Jonathan Rea successfully defied the threat of both the weather and some stiff opposition in tricky wet conditions to take another important step towards the 2020 WorldSBK Championship title with victory race one at Magny-Cours.
As it has been almost entirely throughout the weekend, steady but persistent rain awaited the riders for what promised to be a treacherous 21 laps around the French venue, but any hopes for Scott Redding it would literally unseat Rea as it did during FP3 became unfounded as the Kawasaki man rebuffed the challenges around him for another exemplary win.
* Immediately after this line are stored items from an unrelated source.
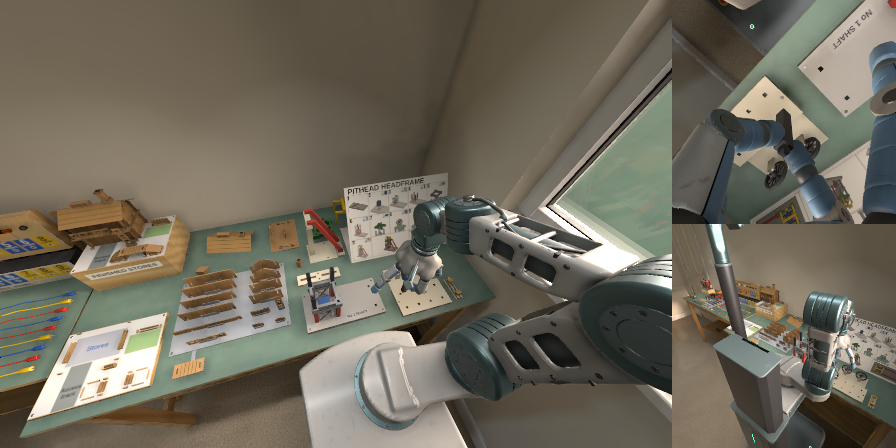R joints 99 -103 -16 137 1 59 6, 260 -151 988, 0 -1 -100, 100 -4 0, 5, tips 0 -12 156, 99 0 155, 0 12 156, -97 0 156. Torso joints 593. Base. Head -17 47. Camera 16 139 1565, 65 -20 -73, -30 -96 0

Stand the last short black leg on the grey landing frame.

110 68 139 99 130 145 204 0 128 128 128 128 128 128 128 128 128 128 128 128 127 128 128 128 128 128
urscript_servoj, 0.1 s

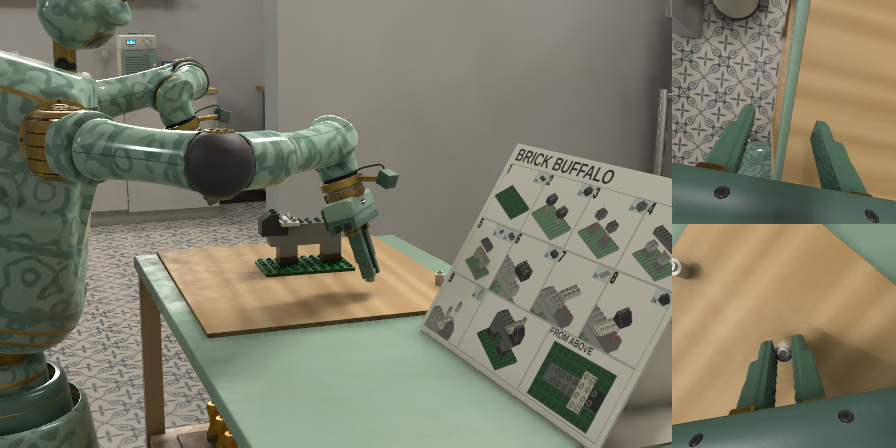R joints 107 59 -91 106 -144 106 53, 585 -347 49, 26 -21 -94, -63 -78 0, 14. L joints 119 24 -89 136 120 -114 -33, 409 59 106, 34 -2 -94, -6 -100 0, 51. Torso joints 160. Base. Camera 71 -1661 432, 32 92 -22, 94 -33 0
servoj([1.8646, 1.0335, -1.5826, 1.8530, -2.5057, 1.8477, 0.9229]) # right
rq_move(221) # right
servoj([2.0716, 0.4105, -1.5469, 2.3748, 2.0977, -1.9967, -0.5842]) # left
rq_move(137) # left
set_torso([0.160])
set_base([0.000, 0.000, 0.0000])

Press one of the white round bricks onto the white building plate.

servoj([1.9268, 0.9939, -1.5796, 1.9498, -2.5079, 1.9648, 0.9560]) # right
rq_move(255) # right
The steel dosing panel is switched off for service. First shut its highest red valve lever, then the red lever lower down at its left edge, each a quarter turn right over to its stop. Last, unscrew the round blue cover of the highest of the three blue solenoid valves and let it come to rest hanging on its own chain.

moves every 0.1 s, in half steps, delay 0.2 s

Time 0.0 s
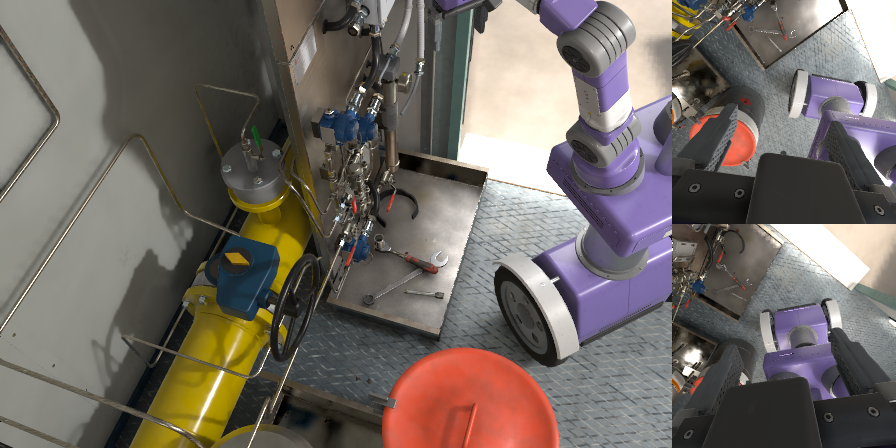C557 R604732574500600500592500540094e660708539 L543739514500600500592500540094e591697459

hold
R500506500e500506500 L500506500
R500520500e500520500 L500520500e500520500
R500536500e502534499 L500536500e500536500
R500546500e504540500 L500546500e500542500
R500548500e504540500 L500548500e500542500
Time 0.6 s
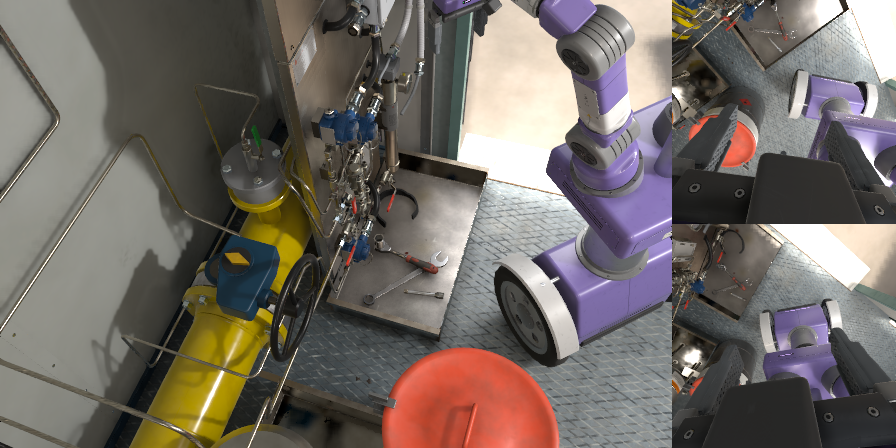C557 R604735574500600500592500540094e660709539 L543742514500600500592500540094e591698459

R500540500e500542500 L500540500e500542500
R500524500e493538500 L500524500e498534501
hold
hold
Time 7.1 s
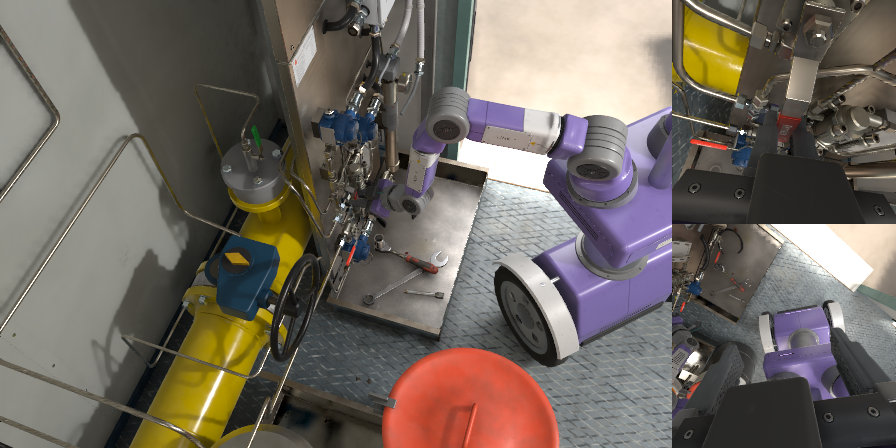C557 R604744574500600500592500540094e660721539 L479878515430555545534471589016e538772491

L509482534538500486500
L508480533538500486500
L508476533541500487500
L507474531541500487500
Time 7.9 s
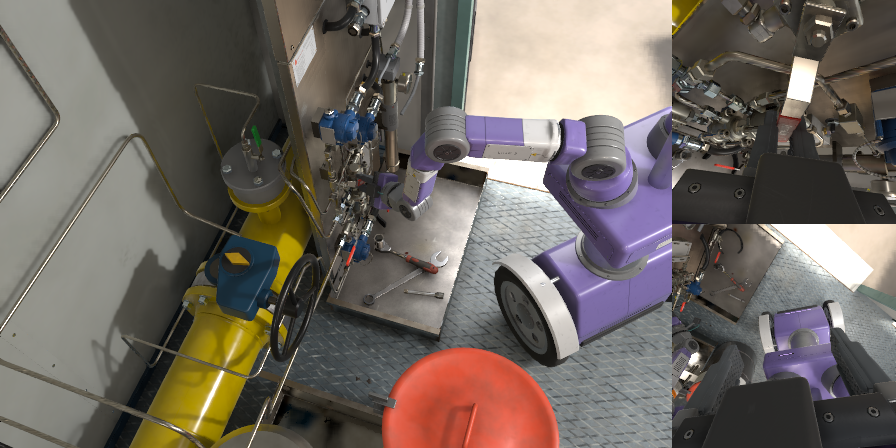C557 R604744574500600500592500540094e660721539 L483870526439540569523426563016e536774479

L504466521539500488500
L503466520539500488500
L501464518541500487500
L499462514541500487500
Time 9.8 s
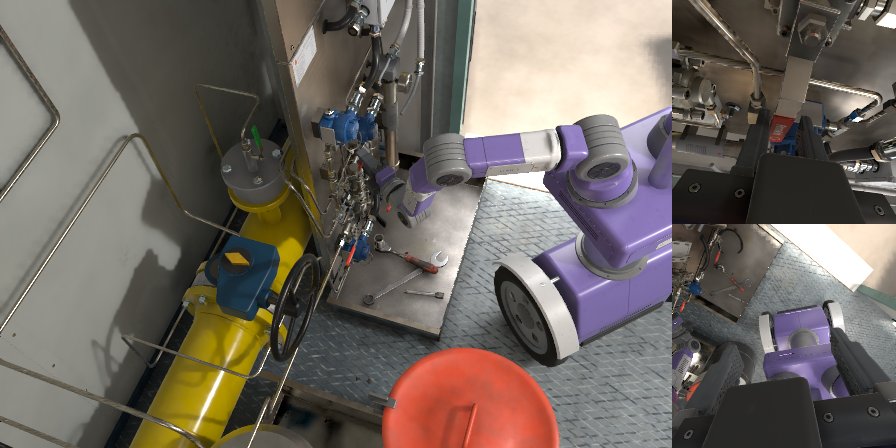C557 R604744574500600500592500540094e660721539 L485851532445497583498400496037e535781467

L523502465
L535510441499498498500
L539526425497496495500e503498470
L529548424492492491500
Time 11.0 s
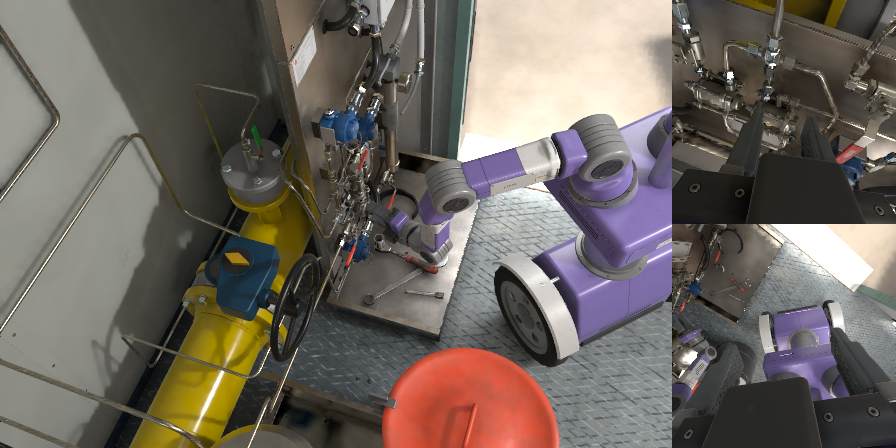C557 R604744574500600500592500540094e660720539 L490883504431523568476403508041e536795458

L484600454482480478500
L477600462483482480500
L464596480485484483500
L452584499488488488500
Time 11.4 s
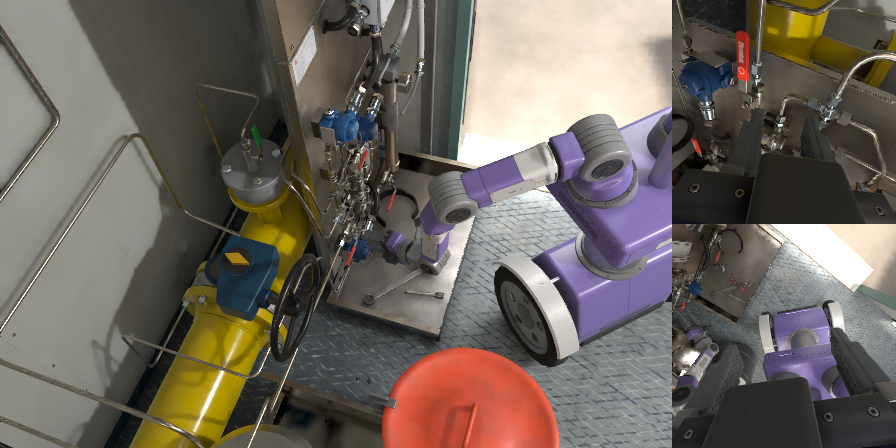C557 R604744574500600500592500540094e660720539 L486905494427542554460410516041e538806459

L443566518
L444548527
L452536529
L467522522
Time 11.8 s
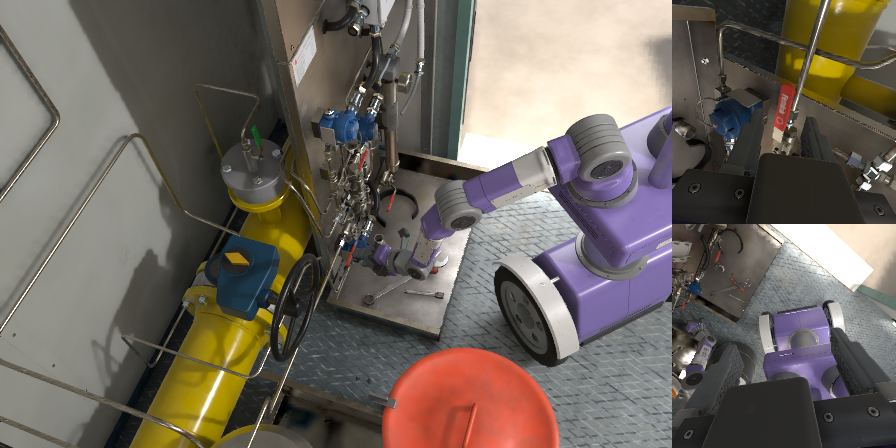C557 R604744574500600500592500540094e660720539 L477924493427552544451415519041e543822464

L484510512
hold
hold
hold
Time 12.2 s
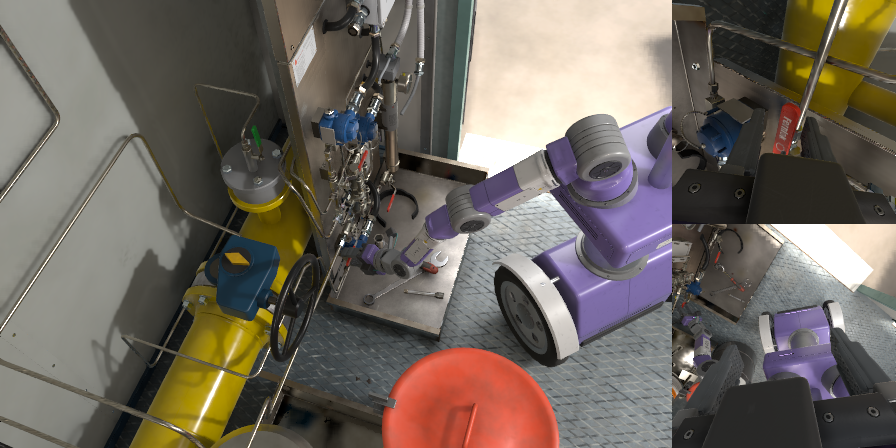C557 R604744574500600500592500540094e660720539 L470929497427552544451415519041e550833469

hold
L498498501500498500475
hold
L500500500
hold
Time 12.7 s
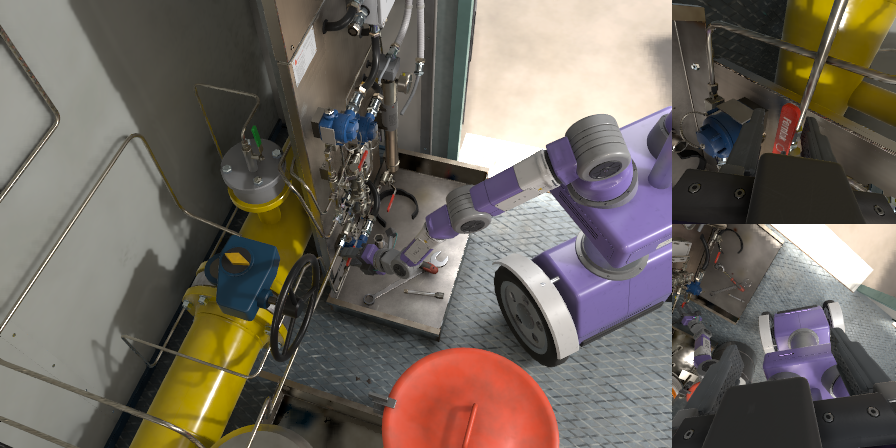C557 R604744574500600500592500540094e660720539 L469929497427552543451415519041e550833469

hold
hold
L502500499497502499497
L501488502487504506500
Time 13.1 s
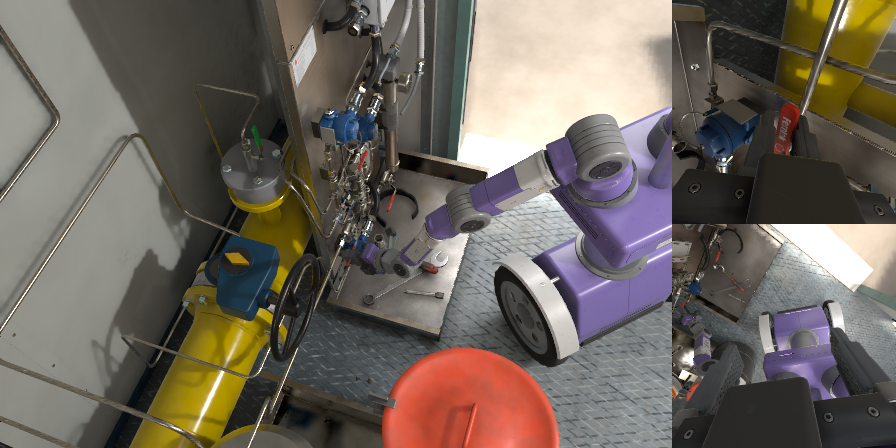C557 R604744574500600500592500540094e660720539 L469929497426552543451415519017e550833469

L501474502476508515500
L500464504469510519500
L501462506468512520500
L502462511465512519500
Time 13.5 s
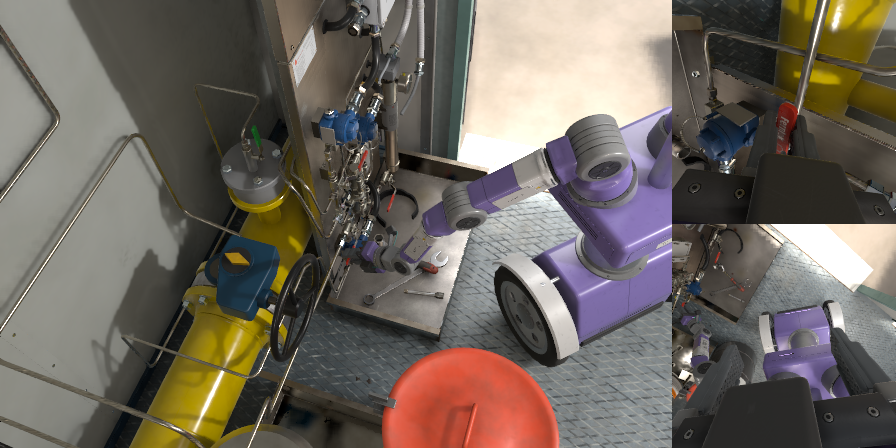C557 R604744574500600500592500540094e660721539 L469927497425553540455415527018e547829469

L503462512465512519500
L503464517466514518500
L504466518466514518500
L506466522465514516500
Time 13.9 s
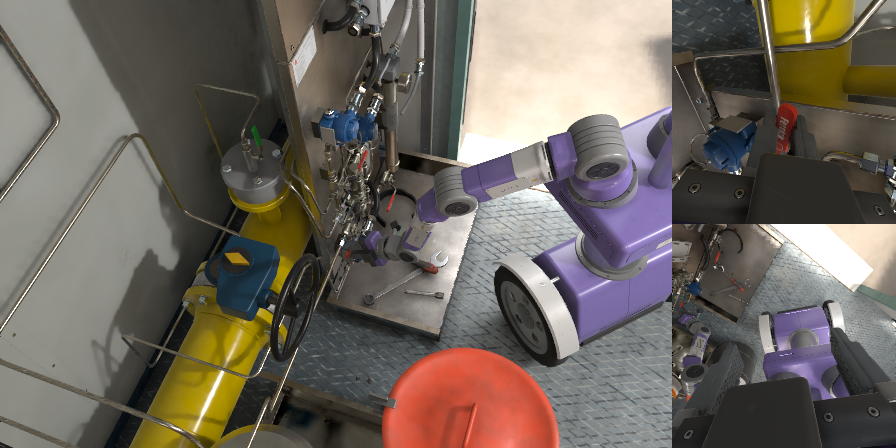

Rea had to work hard initially despite grabbing the lea d from third on the grid into Turn 1, not least because he was lucky to be just in front of a dramatic coming together into Turn 1 after both BMW riders came down in a disaster for the German marque.
With Eugene Laverty – starting from pole position for the first time since 2012 – leading a BMW 1-2 on the grid, the Irishman suffered for a ponderous start which put him on the outside of Turn 1, so when BMW team-mate Tom Sykes to his inside was swiped down by contact with Garrett Gerloff it resulted in both S 1000 RRs barrelling through the gravel just seconds into the race.
Both riders were unhurt and will get another chance to make the most of their qualifying efforts in the Superpole Race when they start 1-2 again.
Out front, Rea was defending hard as positions swapped behind him, the riders ducking in and out of the spray, fending off the attention from an in-form Gerloff initially. However, his attempt to pass at d’Eau on lap three instead resulted in the line being chopped off by the Kawasaki, thus dropping him behind Loris Baz.
Rea, Baz and Gerloff soon sprinted clear to form the lead pack, but the latter would see his hopes of a second consecutive podium ruined by a crash on lap seven at Nurburgring when he lost the rear of the GRT Yamaha and it flipped him back over into a high-side.
With Baz left to take up the fight, he stayed close to Rea for the majority of the race and it was only until the latter portions that he began to lose ground before easing off to settle for second place.
His tenth win of the year, it means Rea has extended his lead over Redding to 65 points. He needs 62 points in hand at the end of the weekend to be crowned champion for a sixth time in six years.
A third podium of the year – and a first WorldSBK podium on home soil – for Baz and Ten Kate Yamaha – he was followed by Alex Lowes who despite being a distant ten seconds off the front notched up his first podium since the Australian season opener back in February/March.
Making good gains from his ninth place starting position, Chaz Davies consolidated third overall with fourth position, ahead of Ducati team-mate Redding, whose fifth place result was a hard-fought reward for an eventful race.
Struggling initially down in a distant tenth, the confidence returned as the laps ticked off to the point where Redding was on the back of a fierce race-long battle for fifth between Toprak Razgatlioglu and Leon Haslam.
With the Yamaha and Honda pair swapping positions right up to the final lap, it was Haslam’s last attack into Imola that proved his undoing, the veteran getting the move done, only to high-side dramatically on the exit. That slowed up Razgatlioglu, allowing Redding to jump from seventh to fifth, with the Turk left in sixth.
With everyone behind jumping a late position, Michael Ruben Rinaldi was seventh, ahead of Xavi Fores – for his equal best result of the year – and Michael van der Mark, who ran fourth for much of the race before a crash at d’Eau dropped him down the order.
Leandro Mercado returned to the top ten on the Motocorsa Ducati, with Federico Caricasulo and a lacklustre Alvaro Bautista left to fly the flag for GRT Yamaha and Honda in 11th and 12th after their respective team-mates’ incidents.
Sylvain Barrier, Valentin Debise and WorldSBK debutant Xavier Pinsach – another to fall and remount – picking up the final points’ paying position.